I will say that for our text$$ $ inline $ PHI (p) = 0.0529 * 898 * 897 = 42611 $ inline $ . I will give the code of one stream:

 int chast[898]; /*   */ int mass[31]; /*   */ int c1; int c2; int c3; register __int32 PHI_O; /*PHI(O)*/ for (int k1 = 0; k1 < 4; k1++) { /*   for ...*/ for (int k7 = 0; k7 < 31; k7++) { /*       PHI(o) */ memset(mass, 0, sizeof(mass)); PHI_O = 0; /*     */ for (int i = 0; i < 898; i++) { c1 = k1 * sym[7 * i] + k2 * sym[7 * i + 1]; c2 = k3 * sym[7 * i + 2] + k4 * sym[7 * i + 3]; c3 = k5 * sym[7 * i + 4] + k6 * sym[7 * i + 5] + k7* sym[7 * i + 6]; chast[i] = (c1 + c2 + c3) % 31; /* - */ mass[chast[i]]++; /*    */ } for (int i = 0; i < 31; i++) PHI_O += mass[i] * (mass[i] - 1); if(PHI_O > 39000) { cout << PHI_O << '\n'; printf("%d %d %d %d %d %d %d\n", k1, k2, k3, k4, k5, k6, k7); } } /*      */ } 

So one thread goes through$$ $ inline $ 4 * 31 ^ {6} $ inline $ lines of the matrix of the key and made fi-test. As a result, I received a lot of candidates for the "good" keys. Some were so elegant that their IP of 898 characters was 0.0529 ! All is not gold that glitters . I was not too lazy to recalculate the frequency of letters obtained using the key-string and noticed an amazing thing:

This series of letters fully satisfied the criterion of the fi-test, but the frequency of the letters was not plausible. In other words, the letter “b” could meet as often as the letter “o” occurs in a natural text, and “o” could not be met at all, but the IP property was preserved. I have not been able to give this a mathematical explanation. I rule out that this is a coincidence. So, we had to separate flies from cutlets to choose the best candidates, which are well combined with the frequency of the letters of our beloved and native Russian language. Surprisingly, such a tough selection was satisfied by the candidacies of several fighters:

• 3 16 5 24 17 20 25
• 6 30 5 1 13 12 3
• 7 11 18 12 17 27 15
• 12 17 0 15 5 16 1
• 15 19 27 14 21 10 2
• 25 14 27 20 22 21 22
• 29 3 1 10 30 28 26

There is nothing left ... Arrange them in the right sequence. To do this, I had to create a key matrix, change the line indexes between each other using the permutation function (i.e., the permutation went only between indices) and apply the resulting matrix to the ciphertext, I output the whole thing to a text file (wonderfully) and tried to catch at least for some meaningful text. Looking for ... looking for ... stop! It seems something turned out! Yes!
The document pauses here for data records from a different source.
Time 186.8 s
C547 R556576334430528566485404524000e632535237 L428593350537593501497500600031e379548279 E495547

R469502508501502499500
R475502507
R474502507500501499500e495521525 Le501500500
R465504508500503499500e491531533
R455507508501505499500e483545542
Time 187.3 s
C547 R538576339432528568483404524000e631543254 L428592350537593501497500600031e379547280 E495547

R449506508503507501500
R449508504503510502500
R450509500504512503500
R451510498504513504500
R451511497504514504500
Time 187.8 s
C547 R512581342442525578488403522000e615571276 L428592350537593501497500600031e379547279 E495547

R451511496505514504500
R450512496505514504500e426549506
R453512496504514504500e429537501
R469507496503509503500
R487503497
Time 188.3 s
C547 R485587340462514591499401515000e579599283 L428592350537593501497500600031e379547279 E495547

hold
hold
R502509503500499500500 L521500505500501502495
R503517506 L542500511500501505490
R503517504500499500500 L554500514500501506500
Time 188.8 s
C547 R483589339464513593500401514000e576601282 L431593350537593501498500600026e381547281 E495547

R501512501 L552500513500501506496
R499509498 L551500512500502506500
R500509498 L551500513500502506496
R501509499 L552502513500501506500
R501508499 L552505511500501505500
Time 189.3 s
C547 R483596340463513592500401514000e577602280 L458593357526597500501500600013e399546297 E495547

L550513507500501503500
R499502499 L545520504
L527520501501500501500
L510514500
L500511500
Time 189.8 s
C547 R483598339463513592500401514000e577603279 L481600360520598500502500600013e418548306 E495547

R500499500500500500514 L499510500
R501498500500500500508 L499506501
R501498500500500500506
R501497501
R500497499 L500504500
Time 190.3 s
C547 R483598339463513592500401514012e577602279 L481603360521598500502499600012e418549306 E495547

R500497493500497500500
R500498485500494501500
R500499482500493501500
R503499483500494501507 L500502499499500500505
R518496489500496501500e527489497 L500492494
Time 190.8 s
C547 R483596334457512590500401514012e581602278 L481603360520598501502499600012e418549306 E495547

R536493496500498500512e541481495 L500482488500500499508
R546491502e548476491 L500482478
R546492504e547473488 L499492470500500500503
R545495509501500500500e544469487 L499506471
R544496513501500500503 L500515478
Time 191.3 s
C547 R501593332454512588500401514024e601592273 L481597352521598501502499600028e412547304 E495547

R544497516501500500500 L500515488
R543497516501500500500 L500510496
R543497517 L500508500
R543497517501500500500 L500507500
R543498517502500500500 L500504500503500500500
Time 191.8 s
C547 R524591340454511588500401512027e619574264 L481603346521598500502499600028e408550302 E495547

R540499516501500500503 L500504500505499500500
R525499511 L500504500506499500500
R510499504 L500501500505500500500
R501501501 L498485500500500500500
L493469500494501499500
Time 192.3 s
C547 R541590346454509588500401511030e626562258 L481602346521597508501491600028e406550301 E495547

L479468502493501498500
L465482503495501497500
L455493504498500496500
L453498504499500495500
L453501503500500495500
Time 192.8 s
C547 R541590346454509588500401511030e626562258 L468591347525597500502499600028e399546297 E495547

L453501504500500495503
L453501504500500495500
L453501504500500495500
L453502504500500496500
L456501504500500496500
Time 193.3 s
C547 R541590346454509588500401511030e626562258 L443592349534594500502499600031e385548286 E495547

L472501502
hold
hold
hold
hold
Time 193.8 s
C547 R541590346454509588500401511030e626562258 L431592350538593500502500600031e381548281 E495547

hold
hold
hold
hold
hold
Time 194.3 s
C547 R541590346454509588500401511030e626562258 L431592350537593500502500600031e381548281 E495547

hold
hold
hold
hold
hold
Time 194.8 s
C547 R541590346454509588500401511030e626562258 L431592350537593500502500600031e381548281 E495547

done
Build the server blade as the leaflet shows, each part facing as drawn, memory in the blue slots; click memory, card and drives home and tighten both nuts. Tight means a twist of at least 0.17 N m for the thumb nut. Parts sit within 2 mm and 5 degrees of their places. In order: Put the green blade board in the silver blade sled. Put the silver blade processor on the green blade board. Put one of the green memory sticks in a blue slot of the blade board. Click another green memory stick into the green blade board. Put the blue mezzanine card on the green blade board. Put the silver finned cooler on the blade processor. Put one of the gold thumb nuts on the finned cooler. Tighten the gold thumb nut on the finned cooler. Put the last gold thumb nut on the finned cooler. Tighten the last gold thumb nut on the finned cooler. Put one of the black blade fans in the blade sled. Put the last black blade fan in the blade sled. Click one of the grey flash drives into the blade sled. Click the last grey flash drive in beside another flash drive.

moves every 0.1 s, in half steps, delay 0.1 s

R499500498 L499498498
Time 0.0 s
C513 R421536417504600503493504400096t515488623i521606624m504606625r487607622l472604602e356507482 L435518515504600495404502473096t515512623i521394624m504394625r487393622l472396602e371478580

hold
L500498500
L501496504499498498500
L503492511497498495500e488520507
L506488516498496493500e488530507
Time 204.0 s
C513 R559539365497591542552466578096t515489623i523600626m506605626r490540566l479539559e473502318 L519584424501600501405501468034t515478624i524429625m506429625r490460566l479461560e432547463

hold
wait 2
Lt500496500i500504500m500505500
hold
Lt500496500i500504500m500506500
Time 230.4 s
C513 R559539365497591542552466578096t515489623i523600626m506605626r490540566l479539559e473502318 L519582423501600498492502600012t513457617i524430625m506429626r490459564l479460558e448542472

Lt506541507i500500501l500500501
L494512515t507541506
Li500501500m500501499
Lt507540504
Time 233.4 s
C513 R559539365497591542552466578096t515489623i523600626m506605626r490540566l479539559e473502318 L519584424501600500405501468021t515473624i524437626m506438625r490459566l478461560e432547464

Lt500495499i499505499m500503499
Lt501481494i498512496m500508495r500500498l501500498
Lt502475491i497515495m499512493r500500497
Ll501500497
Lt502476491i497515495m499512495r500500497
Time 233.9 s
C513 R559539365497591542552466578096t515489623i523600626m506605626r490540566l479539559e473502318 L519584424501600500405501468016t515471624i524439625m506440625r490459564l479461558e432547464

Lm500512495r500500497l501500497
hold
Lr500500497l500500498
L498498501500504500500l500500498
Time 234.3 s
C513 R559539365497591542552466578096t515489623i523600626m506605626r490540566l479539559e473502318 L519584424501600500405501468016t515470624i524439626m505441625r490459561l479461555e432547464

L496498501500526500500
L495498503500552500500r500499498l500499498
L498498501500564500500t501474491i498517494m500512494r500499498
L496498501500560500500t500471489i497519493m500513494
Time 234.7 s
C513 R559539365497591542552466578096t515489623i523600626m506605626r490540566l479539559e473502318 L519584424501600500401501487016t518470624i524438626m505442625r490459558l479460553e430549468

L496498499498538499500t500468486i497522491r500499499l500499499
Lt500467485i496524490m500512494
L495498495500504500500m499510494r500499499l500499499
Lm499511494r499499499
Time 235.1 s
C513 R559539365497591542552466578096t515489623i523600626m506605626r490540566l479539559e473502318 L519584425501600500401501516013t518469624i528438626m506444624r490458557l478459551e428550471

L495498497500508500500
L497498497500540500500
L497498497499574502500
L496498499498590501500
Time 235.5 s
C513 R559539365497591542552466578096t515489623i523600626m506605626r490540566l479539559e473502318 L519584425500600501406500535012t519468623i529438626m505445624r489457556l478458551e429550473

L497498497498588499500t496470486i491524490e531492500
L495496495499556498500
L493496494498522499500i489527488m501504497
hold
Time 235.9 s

By the way, find among 7! lines of meaningful text is very easy, take no more than 2 minutes. It seems that is all!

findings

Calculations on the CPU on 8 threads took me 10 hours. The computer puffed like a steam locomotive. Faced with difficulties more than once. First, there were heaps of errors inside the code, which after 10 hours gave an incorrect result. Secondly, it was difficult to find a suitable criterion. Thirdly, the program was not given a good optimization (in this article I brought a piece of non-optimized code). With regard to the theoretical side of the question: Divide and conquer .

This article is a must-read for anyone interested in classical cryptanalysis. The technique is great for small texts when you do not apply your frequency analysis skills broadly. The “hard” method is recursive in the sense that it strongly depends on all previous results. For this reason, it cannot be parallelized (by the way, it cannot be optimized even if it is desired), but the method is dynamic and should lead to the correct result (in theory).

What in practice ? CUDA without him ! If I had my own titan farm (at least stuff 10), Hill’s cipher would have been ripped apart in less than a minute. The concept of parallel computing on CUDA, like a pack of hungry piranhas, does not give a chance to remain crypto-resistant to this encryption method, compressing time several thousand times. I am not a huge expert in this matter, but I almost do not doubt that this idea is easily implemented and I hope someone will implement it (if they really want to).

It's all! I hope my article will be just a little useful for you! Thanks for attention.